We need a leader who can and will adhere to the principles of our founding fathers.
"Government is instituted for the common good; for the protection, safety, prosperity, and happiness of the people; and not for profit, honor, or private interest of any one man, family or class of men," said John Adams in 1776.
It is my humble opinion that Crit Luallen is the embodiment of these principles.
Kentucky desperately needs her leadership skills in the U.S. Senate.
A killing season
For most of us, the Christmas season is a time to celebrate and appreciate our families.
To the Kentucky Department of Fish & Wildlife Resources Commission and the so-called sportsmen's league, its a time to slaughter the magnificent sandhill crane, a migratory bird that is only just recovering from near-extinction.
The sandhill crane is more loyal than many humans. It mates for life and the offspring often remain with the family to help raise the next generation.
KDFWR Commission Chair Stephen Glenn has said the commission could eventually decide to reverse course on the publicly opposed sandhill-crane hunting season because, "we are not afraid to say that we made a mistake."
How cavalier. If the commission members found themselves suddenly widowed, would such a statement be a comfort to them?
In Kentucky, we have the only governor east of the Mississippi to allow the sandhill crane to be slaughtered in his state.

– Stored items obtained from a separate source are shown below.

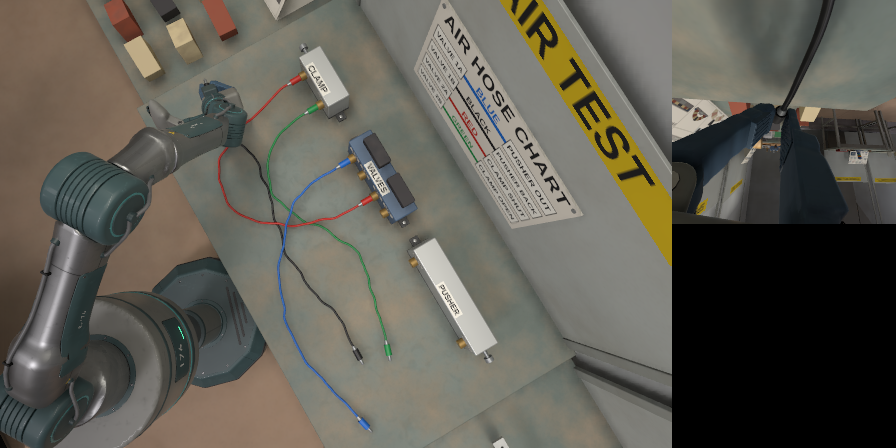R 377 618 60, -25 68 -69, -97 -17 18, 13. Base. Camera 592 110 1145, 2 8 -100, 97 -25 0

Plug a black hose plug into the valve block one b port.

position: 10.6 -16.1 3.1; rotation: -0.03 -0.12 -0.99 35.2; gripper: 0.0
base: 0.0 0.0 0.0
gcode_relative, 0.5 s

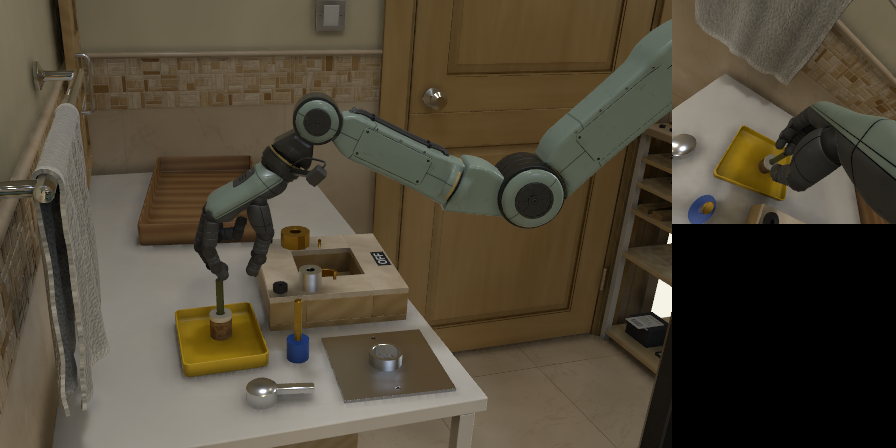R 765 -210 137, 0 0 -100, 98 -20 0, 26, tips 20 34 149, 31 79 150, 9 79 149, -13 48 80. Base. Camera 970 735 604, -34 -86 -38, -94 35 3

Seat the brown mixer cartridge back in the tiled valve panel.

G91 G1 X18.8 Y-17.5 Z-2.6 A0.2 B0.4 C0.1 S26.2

In Kentucky, we celebrate Christmas by destroying the families of other living creatures.
Thanks for the history
I want to compliment the Herald-Leader's coverage of the commemoration of the 70th anniversary of the Japanese attack on Pearl Harbor on Dec. 7, 1941, hastening our entrance into World War II.
We are losing many World War II veterans every day, and the Korean War veterans are not far behind. They are resources this country cannot replace.
Members of that generation, whether military or civilian, should be thanked profusely for their sacrifices in saving our country.
We should never forget that our involvement in World War II was against evil forces bent on our utter destruction. The powers we fought against, and ultimately prevailed over, wanted to end not only our way of life, but our very existence.
Again, thank you for the coverage of this extremely important date and event in American's history.